Commovente, a questo proposito, la cronaca degli ultimi giorni di vita del compositore: “Essendosi portato a visitarlo Francesco di Feo, rinomato maestro di musica che lo amava teneramente, e veduto che egli giacendo a letto si occupava a terminare la composizione dello Stabat Mater, fortemente lo rimproverò, dicendogli che le sue condizioni di salute meritavano ben altri riguardi. Ma il povero giovane rispose che non voleva morire prima di finir l'opera che gli era già stata pagata ducati dieci: - E forse, aggiunse, non varrà dieci baiocchi. Tornò dopo qualche settimana il Feo e lo ritrovò peggiorato a segno che a stento dalle moribonde labbra di lui potrà intendere che lo Stabat era stato terminato e inviato al suo destino”
Finis, Deo gratias, le ultime significative parole scritte di suo pugno.
A partire dal celebre testo attribuito a Jacopone da Todi, Pegolesi mette in scena un vero e proprio teatro dello spirito in cui trovano plastica e commossa rappresentazione il dolore della madre di Cristo di fronte alle sofferenze e all’inaudito della morte del figlio. Il testo, redatto in latino medievale, tratteggia in un linguaggio scarno, scandito da rime incalzanti, una scena del Golgota dalle tinte commosse e arcane, cui Pergolesi affianca una musica di efficacissima essenzialità espressiva dalla grande resa melodrammatica e sentimentale.
Una veste orchestrale spoglia composta dalle voci strumentali dei violini e del basso segue con fervida e palpitante partecipazione le due voci soliste (soprano e contralto), che descrivono con resa immediata fotogrammi che esprimono tutto il dolore e lo sgomento del cuore umano dinanzi al mistero della sofferenza e della morte. Una riflessione che trascende il tono devozionale e si carica di significati più universali arrivando a toccare il cuore dell’uomo in quanto essere creaturale finito e per questo mortale. Un discorso musicale capace di avvinghiarci fin dalle prime note caratterizzate da un primo dissonante lamento in cui trova voce il lamento soffocato della Madre ai pedi della croce.

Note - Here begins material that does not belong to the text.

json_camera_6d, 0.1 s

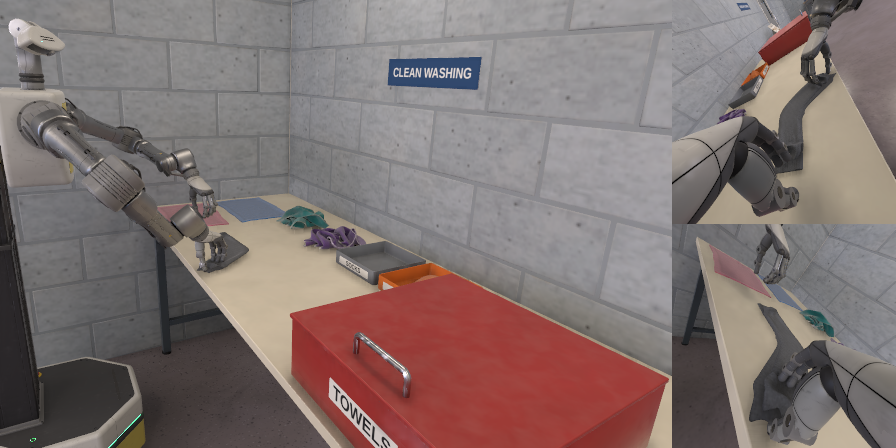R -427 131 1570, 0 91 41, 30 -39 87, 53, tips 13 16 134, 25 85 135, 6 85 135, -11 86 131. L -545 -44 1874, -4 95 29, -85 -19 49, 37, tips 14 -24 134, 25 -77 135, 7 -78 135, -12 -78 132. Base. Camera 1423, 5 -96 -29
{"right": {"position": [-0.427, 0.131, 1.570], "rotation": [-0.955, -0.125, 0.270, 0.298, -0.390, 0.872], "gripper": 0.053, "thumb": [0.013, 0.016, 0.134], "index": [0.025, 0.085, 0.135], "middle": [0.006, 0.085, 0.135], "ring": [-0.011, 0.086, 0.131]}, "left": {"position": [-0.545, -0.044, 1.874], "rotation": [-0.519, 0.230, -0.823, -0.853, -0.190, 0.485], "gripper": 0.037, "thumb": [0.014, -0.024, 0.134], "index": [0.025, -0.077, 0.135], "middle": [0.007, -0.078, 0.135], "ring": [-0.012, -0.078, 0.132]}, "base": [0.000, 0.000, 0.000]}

Nel suo svolgersi la composizione si carica di commozione religiosa sapientemente espressa attraverso un simbolismo vocale che prefigura il melodramma. La retorica belcantistica e la vocalità ricca di plastica teatralità, delineano con sorprendente immediatezza una virtuale Sacra Rappresentazione la cui scenografia è allestita con abili intrecci vocali, rapidi inseguimenti imitativi e una complessiva celebrazione degli elementi della Via Crucis, capace di restituire con immediatezza fisica la lancia che trapassa il costato o il ripetersi onomatopeico del battito dei denti e del singhiozzo. Un uso di arti virtuosistiche non fine a stesso ma appassionato e ardito capace di una straordinaria presa espressiva.
Lo strazio e lo struggimento materni di indicibile potenza trovano, poi, uno scioglimento e una luminosa apertura nel commovente finale, in cui il canto delle due voci si unisce per la prima volta, depurandosi delle trafitture virtuosistiche per guidarci con la sua purezza verso il culmine dell’Amen conclusivo, che rappresenta una delle più belle affermazioni canore della speranza e del mistero che salva attraverso il dolore.